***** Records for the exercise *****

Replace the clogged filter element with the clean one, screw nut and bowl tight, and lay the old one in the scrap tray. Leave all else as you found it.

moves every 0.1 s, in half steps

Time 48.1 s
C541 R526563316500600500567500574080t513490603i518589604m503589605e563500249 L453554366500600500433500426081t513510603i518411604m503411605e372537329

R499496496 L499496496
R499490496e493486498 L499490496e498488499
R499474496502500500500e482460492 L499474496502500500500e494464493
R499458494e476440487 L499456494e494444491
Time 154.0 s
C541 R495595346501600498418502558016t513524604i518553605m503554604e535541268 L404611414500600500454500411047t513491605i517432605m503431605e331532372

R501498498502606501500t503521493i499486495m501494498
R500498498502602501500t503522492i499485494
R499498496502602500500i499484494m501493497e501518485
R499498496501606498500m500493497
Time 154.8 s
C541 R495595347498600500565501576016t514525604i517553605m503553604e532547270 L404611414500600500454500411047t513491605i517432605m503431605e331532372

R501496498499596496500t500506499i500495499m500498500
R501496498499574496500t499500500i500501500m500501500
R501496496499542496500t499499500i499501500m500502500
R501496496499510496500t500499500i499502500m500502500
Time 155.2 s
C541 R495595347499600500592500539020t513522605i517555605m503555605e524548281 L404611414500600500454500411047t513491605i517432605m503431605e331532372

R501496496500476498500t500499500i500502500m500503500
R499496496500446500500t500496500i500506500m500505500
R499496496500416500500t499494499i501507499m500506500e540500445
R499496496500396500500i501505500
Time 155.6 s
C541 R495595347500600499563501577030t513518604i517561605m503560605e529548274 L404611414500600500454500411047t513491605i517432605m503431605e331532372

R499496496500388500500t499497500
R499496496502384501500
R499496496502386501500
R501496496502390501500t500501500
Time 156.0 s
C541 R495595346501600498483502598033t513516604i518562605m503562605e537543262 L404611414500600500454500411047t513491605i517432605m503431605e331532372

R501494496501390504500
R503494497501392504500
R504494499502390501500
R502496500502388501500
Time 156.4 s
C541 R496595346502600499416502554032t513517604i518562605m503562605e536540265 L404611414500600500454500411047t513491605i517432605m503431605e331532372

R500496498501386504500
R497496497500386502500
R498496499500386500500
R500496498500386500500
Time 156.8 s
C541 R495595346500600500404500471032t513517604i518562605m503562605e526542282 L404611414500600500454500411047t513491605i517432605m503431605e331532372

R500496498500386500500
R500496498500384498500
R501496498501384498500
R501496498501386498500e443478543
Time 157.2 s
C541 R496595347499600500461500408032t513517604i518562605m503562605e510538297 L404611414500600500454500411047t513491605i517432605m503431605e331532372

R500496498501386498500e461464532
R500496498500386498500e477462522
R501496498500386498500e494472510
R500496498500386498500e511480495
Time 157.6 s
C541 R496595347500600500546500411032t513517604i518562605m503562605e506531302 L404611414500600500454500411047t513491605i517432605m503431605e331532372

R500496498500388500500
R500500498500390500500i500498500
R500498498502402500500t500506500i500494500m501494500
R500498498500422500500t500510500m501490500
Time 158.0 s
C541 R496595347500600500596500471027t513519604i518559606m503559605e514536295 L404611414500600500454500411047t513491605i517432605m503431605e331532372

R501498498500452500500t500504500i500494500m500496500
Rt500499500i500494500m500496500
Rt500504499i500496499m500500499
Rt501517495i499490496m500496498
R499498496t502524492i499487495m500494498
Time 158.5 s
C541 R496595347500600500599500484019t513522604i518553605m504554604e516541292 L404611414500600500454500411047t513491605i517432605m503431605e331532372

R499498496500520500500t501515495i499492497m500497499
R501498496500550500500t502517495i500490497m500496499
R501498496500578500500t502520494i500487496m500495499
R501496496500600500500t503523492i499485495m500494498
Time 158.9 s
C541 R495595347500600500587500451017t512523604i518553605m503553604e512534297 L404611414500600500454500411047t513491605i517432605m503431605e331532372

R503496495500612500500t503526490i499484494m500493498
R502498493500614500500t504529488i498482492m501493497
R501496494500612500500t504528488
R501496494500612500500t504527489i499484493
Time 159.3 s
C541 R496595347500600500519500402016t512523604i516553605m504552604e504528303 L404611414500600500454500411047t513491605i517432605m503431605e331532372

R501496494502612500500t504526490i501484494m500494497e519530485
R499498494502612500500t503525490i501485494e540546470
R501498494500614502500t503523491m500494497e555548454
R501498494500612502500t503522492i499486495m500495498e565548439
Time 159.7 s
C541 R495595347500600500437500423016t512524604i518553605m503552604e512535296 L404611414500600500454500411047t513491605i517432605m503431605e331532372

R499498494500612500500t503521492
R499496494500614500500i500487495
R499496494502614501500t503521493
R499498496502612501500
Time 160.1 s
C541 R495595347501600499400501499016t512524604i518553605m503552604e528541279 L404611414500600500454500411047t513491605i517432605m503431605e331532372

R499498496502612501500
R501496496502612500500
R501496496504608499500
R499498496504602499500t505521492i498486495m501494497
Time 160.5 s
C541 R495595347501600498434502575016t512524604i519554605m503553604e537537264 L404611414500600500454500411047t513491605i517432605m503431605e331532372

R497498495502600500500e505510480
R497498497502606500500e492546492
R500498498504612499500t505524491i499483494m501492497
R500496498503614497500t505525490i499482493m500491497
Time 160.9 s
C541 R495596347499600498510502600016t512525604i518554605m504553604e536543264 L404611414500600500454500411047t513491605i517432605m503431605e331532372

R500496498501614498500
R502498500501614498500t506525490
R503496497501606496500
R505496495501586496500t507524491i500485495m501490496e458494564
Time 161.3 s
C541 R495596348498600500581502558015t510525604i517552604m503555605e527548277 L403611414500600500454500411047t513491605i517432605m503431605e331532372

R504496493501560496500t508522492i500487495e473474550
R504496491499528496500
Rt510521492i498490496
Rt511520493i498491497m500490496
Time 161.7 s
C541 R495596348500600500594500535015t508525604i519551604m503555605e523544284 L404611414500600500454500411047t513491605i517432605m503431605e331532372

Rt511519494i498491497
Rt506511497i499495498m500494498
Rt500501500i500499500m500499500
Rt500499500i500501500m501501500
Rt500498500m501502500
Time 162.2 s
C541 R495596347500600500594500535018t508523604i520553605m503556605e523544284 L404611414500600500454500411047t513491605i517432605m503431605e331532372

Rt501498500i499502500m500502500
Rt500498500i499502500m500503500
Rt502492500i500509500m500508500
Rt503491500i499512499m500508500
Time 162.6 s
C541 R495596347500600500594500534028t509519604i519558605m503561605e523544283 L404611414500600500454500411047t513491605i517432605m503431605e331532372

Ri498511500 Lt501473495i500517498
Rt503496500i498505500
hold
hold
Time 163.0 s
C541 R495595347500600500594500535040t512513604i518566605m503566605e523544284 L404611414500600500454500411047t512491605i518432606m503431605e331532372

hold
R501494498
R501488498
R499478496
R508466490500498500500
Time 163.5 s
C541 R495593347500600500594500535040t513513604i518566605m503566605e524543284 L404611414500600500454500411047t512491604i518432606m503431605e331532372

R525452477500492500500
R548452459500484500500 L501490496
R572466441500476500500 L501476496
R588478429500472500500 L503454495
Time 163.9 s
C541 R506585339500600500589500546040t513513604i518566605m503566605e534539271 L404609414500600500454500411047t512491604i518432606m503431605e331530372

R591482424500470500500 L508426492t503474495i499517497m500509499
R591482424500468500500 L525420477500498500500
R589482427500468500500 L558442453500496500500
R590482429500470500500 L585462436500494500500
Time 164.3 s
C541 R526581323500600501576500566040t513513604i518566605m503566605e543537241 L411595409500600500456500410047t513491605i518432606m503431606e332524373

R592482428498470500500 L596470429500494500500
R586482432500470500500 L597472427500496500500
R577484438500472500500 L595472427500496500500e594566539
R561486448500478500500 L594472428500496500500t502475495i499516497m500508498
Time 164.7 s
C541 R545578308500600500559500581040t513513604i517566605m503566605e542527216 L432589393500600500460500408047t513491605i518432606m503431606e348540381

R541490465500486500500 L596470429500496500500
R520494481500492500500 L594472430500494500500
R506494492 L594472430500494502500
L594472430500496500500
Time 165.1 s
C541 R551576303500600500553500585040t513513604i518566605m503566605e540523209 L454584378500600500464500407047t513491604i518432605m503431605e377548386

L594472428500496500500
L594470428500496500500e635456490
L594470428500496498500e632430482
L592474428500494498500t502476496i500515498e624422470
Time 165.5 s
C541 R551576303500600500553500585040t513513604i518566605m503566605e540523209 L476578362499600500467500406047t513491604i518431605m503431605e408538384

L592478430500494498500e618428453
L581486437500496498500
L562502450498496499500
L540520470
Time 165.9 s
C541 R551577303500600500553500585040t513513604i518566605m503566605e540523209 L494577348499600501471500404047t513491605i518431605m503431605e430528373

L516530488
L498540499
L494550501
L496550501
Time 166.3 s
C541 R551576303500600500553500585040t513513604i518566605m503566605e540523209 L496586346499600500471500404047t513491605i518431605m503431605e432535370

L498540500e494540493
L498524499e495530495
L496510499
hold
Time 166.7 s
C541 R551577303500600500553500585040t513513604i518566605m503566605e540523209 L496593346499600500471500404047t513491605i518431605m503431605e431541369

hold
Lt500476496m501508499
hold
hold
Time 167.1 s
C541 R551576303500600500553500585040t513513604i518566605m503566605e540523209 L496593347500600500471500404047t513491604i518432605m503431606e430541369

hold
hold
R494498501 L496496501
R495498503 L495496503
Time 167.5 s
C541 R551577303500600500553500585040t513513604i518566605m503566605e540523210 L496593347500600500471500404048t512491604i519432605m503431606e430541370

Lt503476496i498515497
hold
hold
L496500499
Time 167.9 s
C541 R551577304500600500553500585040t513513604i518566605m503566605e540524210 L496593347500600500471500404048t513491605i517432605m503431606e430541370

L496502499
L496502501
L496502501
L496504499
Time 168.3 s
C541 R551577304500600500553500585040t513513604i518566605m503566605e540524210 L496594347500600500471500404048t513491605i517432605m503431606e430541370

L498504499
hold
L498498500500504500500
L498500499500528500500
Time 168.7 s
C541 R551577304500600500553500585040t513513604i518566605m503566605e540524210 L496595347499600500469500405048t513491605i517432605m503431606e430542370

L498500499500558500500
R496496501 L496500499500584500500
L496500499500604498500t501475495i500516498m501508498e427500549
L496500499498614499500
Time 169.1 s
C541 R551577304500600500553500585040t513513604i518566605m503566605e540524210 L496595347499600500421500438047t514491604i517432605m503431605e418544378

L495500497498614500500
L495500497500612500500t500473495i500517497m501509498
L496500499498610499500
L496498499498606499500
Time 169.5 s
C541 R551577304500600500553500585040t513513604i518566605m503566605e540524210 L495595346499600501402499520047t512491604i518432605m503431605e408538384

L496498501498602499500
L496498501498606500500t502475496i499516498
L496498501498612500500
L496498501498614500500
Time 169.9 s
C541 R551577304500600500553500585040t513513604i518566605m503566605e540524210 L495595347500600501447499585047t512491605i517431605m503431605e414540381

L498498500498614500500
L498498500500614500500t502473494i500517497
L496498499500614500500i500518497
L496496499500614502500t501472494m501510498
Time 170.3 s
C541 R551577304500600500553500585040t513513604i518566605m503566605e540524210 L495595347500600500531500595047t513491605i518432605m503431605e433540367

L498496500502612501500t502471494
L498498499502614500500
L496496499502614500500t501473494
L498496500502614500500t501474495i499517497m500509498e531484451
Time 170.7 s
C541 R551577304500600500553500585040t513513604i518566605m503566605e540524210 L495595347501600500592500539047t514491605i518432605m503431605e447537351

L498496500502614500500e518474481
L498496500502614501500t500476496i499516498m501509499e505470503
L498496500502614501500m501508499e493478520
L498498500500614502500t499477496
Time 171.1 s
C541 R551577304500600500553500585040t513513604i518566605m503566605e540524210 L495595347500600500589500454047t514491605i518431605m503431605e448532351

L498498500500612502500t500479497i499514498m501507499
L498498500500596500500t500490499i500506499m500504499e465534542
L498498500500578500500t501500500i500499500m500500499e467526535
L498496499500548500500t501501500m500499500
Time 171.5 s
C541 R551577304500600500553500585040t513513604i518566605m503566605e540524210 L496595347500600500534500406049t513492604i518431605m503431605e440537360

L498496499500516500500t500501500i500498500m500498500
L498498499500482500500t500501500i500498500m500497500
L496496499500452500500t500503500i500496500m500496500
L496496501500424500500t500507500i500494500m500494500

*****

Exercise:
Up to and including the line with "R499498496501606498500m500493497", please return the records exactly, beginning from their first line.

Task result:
Replace the clogged filter element with the clean one, screw nut and bowl tight, and lay the old one in the scrap tray. Leave all else as you found it.

moves every 0.1 s, in half steps

Time 48.1 s
C541 R526563316500600500567500574080t513490603i518589604m503589605e563500249 L453554366500600500433500426081t513510603i518411604m503411605e372537329

R499496496 L499496496
R499490496e493486498 L499490496e498488499
R499474496502500500500e482460492 L499474496502500500500e494464493
R499458494e476440487 L499456494e494444491
Time 154.0 s
C541 R495595346501600498418502558016t513524604i518553605m503554604e535541268 L404611414500600500454500411047t513491605i517432605m503431605e331532372

R501498498502606501500t503521493i499486495m501494498
R500498498502602501500t503522492i499485494
R499498496502602500500i499484494m501493497e501518485
R499498496501606498500m500493497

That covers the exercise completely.